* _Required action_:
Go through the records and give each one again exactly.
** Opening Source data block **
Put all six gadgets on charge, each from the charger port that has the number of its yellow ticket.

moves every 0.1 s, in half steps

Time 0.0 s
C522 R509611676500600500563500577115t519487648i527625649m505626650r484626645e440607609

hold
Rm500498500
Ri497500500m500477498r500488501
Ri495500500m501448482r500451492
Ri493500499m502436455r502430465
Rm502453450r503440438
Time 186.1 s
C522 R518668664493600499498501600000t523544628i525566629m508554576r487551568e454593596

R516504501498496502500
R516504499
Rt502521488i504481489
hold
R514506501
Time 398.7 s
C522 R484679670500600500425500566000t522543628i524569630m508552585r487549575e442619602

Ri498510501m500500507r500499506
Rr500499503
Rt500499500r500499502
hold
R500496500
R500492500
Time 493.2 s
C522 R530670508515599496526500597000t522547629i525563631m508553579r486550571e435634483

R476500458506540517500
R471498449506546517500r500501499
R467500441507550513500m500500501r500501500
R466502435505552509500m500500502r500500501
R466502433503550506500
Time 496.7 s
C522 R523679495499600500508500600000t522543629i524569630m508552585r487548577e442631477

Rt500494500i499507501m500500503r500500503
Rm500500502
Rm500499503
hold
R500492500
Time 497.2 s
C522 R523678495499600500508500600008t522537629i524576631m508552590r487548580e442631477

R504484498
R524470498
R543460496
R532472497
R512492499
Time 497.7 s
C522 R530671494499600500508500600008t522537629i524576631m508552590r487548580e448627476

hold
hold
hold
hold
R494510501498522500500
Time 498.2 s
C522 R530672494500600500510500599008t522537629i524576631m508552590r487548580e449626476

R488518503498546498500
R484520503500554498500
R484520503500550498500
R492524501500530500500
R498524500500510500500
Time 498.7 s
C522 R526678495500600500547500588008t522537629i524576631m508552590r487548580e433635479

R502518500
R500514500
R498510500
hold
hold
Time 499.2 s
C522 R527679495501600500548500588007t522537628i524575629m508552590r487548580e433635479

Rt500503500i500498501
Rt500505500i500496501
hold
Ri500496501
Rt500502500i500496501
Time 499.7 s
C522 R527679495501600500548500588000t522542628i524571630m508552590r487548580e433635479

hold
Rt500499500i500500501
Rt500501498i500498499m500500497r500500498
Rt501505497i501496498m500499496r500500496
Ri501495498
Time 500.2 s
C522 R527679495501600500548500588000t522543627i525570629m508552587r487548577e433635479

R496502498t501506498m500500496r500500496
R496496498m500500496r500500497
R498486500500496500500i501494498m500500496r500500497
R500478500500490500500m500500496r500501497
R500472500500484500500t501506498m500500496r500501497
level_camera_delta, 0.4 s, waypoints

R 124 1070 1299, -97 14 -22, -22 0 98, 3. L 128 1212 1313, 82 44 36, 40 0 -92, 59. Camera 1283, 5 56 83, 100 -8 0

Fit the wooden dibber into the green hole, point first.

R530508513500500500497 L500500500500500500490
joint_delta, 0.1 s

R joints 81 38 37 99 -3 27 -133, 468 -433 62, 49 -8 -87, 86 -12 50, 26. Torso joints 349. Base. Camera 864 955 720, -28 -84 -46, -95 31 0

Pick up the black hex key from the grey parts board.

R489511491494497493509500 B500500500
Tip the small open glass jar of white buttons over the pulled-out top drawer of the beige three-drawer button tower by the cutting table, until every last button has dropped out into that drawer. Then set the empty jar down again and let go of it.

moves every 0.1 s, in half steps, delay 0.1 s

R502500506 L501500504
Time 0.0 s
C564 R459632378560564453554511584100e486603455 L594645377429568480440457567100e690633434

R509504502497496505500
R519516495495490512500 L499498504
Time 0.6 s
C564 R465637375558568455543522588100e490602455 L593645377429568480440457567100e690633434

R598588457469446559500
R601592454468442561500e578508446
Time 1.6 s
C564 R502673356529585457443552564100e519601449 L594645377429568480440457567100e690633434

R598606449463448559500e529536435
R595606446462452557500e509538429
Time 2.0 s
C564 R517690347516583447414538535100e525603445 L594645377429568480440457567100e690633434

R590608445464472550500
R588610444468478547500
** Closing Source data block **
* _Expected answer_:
Put all six gadgets on charge, each from the charger port that has the number of its yellow ticket.

moves every 0.1 s, in half steps

Time 0.0 s
C522 R509611676500600500563500577115t519487648i527625649m505626650r484626645e440607609

hold
Rm500498500
Ri497500500m500477498r500488501
Ri495500500m501448482r500451492
Ri493500499m502436455r502430465
Rm502453450r503440438
Time 186.1 s
C522 R518668664493600499498501600000t523544628i525566629m508554576r487551568e454593596

R516504501498496502500
R516504499
Rt502521488i504481489
hold
R514506501
Time 398.7 s
C522 R484679670500600500425500566000t522543628i524569630m508552585r487549575e442619602

Ri498510501m500500507r500499506
Rr500499503
Rt500499500r500499502
hold
R500496500
R500492500
Time 493.2 s
C522 R530670508515599496526500597000t522547629i525563631m508553579r486550571e435634483

R476500458506540517500
R471498449506546517500r500501499
R467500441507550513500m500500501r500501500
R466502435505552509500m500500502r500500501
R466502433503550506500
Time 496.7 s
C522 R523679495499600500508500600000t522543629i524569630m508552585r487548577e442631477

Rt500494500i499507501m500500503r500500503
Rm500500502
Rm500499503
hold
R500492500
Time 497.2 s
C522 R523678495499600500508500600008t522537629i524576631m508552590r487548580e442631477

R504484498
R524470498
R543460496
R532472497
R512492499
Time 497.7 s
C522 R530671494499600500508500600008t522537629i524576631m508552590r487548580e448627476

hold
hold
hold
hold
R494510501498522500500
Time 498.2 s
C522 R530672494500600500510500599008t522537629i524576631m508552590r487548580e449626476

R488518503498546498500
R484520503500554498500
R484520503500550498500
R492524501500530500500
R498524500500510500500
Time 498.7 s
C522 R526678495500600500547500588008t522537629i524576631m508552590r487548580e433635479

R502518500
R500514500
R498510500
hold
hold
Time 499.2 s
C522 R527679495501600500548500588007t522537628i524575629m508552590r487548580e433635479

Rt500503500i500498501
Rt500505500i500496501
hold
Ri500496501
Rt500502500i500496501
Time 499.7 s
C522 R527679495501600500548500588000t522542628i524571630m508552590r487548580e433635479

hold
Rt500499500i500500501
Rt500501498i500498499m500500497r500500498
Rt501505497i501496498m500499496r500500496
Ri501495498
Time 500.2 s
C522 R527679495501600500548500588000t522543627i525570629m508552587r487548577e433635479

R496502498t501506498m500500496r500500496
R496496498m500500496r500500497
R498486500500496500500i501494498m500500496r500500497
R500478500500490500500m500500496r500501497
R500472500500484500500t501506498m500500496r500501497
level_camera_delta, 0.4 s, waypoints

R 124 1070 1299, -97 14 -22, -22 0 98, 3. L 128 1212 1313, 82 44 36, 40 0 -92, 59. Camera 1283, 5 56 83, 100 -8 0

Fit the wooden dibber into the green hole, point first.

R530508513500500500497 L500500500500500500490
joint_delta, 0.1 s

R joints 81 38 37 99 -3 27 -133, 468 -433 62, 49 -8 -87, 86 -12 50, 26. Torso joints 349. Base. Camera 864 955 720, -28 -84 -46, -95 31 0

Pick up the black hex key from the grey parts board.

R489511491494497493509500 B500500500
Tip the small open glass jar of white buttons over the pulled-out top drawer of the beige three-drawer button tower by the cutting table, until every last button has dropped out into that drawer. Then set the empty jar down again and let go of it.

moves every 0.1 s, in half steps, delay 0.1 s

R502500506 L501500504
Time 0.0 s
C564 R459632378560564453554511584100e486603455 L594645377429568480440457567100e690633434

R509504502497496505500
R519516495495490512500 L499498504
Time 0.6 s
C564 R465637375558568455543522588100e490602455 L593645377429568480440457567100e690633434

R598588457469446559500
R601592454468442561500e578508446
Time 1.6 s
C564 R502673356529585457443552564100e519601449 L594645377429568480440457567100e690633434

R598606449463448559500e529536435
R595606446462452557500e509538429
Time 2.0 s
C564 R517690347516583447414538535100e525603445 L594645377429568480440457567100e690633434

R590608445464472550500
R588610444468478547500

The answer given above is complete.